Self-hosted backends
pi-web-agent can use existing self-hosted services for search and page reading:
- SearXNG for search
- Firecrawl for page fetch/extraction
This keeps the public Pi tool the same: the model still calls web_explore. The backend config only changes what web_explore uses internally.
What this page does not cover
This project does not manage SearXNG or Firecrawl deployments.
Use the upstream docs for:
- installing either service
- Docker Compose files
- reverse proxies
- TLS
- auth setup
- service upgrades
The assumption here is that you already have working services and just want pi-web-agent to connect to them.
Default backend config
Without any backend config, pi-web-agent uses:
{
"backends": {
"search": { "provider": "duckduckgo" },
"fetch": { "provider": "http" },
"headless": { "provider": "local-browser" }
}
}That path does not require SearXNG or Firecrawl.
Config file locations
Global config:
~/.pi/agent/extensions/pi-web-agent/config.jsonProject config:
.pi/extensions/pi-web-agent/config.jsonProject config overrides global config.
SearXNG search
To use SearXNG for search, set backends.search.provider to searxng and provide baseUrl:
{
"backends": {
"search": {
"provider": "searxng",
"baseUrl": "http://localhost:8080"
}
}
}pi-web-agent expects SearXNG JSON search to work at:
/search?q=example&format=jsonRun this after editing config:
/web-agent doctorDoctor checks that the configured SearXNG endpoint responds with JSON that looks like search results.
Firecrawl fetch
To use Firecrawl for page reading, set backends.fetch.provider to firecrawl and provide baseUrl:
{
"backends": {
"fetch": {
"provider": "firecrawl",
"baseUrl": "http://localhost:3002"
}
}
}pi-web-agent calls Firecrawl's scrape endpoint:
/v1/scrapeIf your Firecrawl instance requires an API key, prefer an environment variable:
PI_WEB_AGENT_FIRECRAWL_API_KEY=...You can also set an API key in config for local-only setups:
{
"backends": {
"fetch": {
"provider": "firecrawl",
"baseUrl": "http://localhost:3002",
"apiKey": "..."
}
}
}Avoid committing project config files that contain secrets.
Full self-hosted example
{
"backends": {
"search": {
"provider": "searxng",
"baseUrl": "http://localhost:8080"
},
"fetch": {
"provider": "firecrawl",
"baseUrl": "http://localhost:3002"
},
"headless": {
"provider": "local-browser"
}
}
}You can combine this with presentation settings in the same file:
{
"presentation": {
"defaultMode": "preview"
},
"backends": {
"search": {
"provider": "searxng",
"baseUrl": "http://localhost:8080"
},
"fetch": {
"provider": "firecrawl",
"baseUrl": "http://localhost:3002"
},
"headless": {
"provider": "local-browser"
}
}
}Verify the setup
Show the effective config:
/web-agent showRun diagnostics:
/web-agent doctorExpected healthy output includes lines like:
search: searxng (http://localhost:8080)
fetch: firecrawl (http://localhost:3002)
backend config: ok
search backend: searxng ok
fetch backend: firecrawl okThen try a normal research prompt:
Find current docs for configuring Vitest coverage with the v8 provider.The model should still use web_explore; it should not need separate SearXNG or Firecrawl tool calls.
Troubleshooting
search provider searxng requires backends.search.baseUrl
You set provider to searxng but did not include baseUrl.

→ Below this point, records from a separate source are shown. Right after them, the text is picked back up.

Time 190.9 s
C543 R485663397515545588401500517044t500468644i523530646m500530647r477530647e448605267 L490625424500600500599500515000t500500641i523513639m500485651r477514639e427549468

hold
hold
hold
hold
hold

fetch provider firecrawl requires backends.fetch.baseUrl
You set provider to firecrawl but did not include baseUrl.
search backend: searxng warning
Check that:
- SearXNG is running
- the configured URL is reachable from the Pi process
- JSON output works with
format=json
fetch backend: firecrawl warning
Check that:
- Firecrawl is running
/v1/scrapeis available- the API key is set if your instance requires auth
- the Pi process can reach the configured URL
Self-hosted privacy expectations
pi-web-agent does not silently fall back from SearXNG to DuckDuckGo or from Firecrawl to plain HTTP when you choose self-hosted providers. Fallback policy needs to be explicit because some users choose self-hosted backends specifically to avoid external services.